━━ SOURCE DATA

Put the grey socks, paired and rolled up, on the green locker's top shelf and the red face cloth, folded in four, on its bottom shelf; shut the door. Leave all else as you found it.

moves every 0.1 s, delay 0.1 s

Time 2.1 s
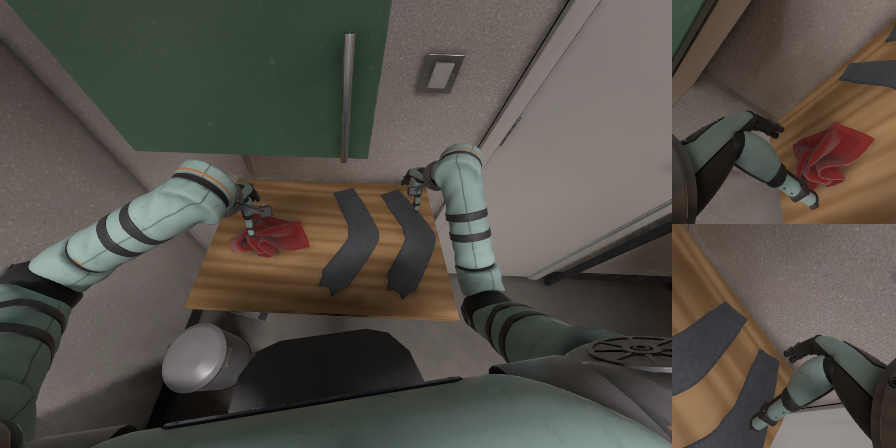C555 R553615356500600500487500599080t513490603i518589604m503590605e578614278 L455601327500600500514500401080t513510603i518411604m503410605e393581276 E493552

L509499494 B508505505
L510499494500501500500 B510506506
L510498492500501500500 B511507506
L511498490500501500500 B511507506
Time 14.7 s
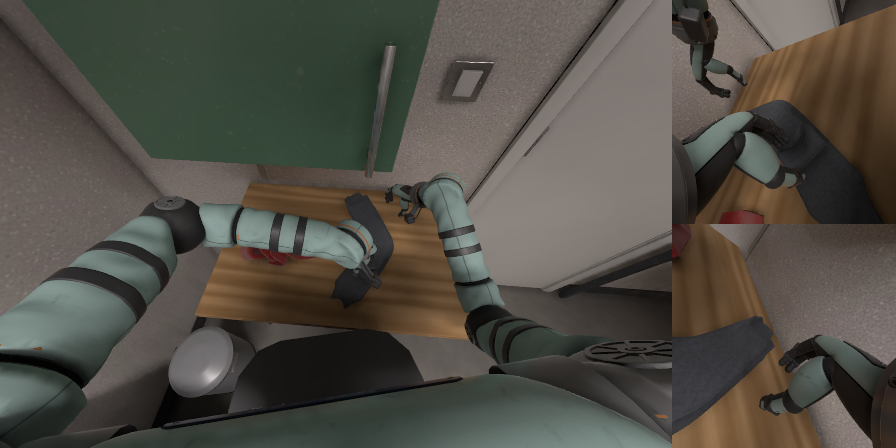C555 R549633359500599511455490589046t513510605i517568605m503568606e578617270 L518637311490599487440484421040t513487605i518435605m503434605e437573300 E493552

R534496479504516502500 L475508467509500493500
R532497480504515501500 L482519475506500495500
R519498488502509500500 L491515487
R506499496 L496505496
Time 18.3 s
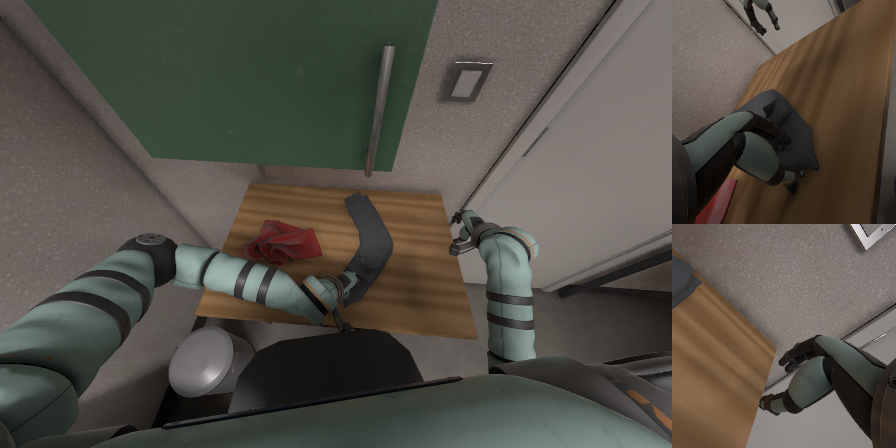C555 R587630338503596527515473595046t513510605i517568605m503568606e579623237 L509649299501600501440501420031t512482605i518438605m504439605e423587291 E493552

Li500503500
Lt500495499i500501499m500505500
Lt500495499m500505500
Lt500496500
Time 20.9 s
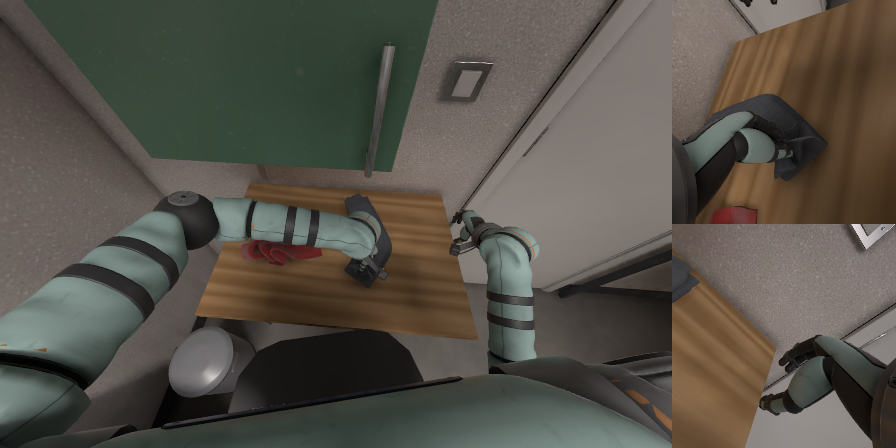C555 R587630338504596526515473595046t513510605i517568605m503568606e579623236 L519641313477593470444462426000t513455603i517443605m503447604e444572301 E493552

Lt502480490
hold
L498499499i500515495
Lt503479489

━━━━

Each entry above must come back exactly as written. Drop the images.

Put the grey socks, paired and rolled up, on the green locker's top shelf and the red face cloth, folded in four, on its bottom shelf; shut the door. Leave all else as you found it.

moves every 0.1 s, delay 0.1 s

Time 2.1 s
C555 R553615356500600500487500599080t513490603i518589604m503590605e578614278 L455601327500600500514500401080t513510603i518411604m503410605e393581276 E493552

L509499494 B508505505
L510499494500501500500 B510506506
L510498492500501500500 B511507506
L511498490500501500500 B511507506
Time 14.7 s
C555 R549633359500599511455490589046t513510605i517568605m503568606e578617270 L518637311490599487440484421040t513487605i518435605m503434605e437573300 E493552

R534496479504516502500 L475508467509500493500
R532497480504515501500 L482519475506500495500
R519498488502509500500 L491515487
R506499496 L496505496
Time 18.3 s
C555 R587630338503596527515473595046t513510605i517568605m503568606e579623237 L509649299501600501440501420031t512482605i518438605m504439605e423587291 E493552

Li500503500
Lt500495499i500501499m500505500
Lt500495499m500505500
Lt500496500
Time 20.9 s
C555 R587630338504596526515473595046t513510605i517568605m503568606e579623236 L519641313477593470444462426000t513455603i517443605m503447604e444572301 E493552

Lt502480490
hold
L498499499i500515495
Lt503479489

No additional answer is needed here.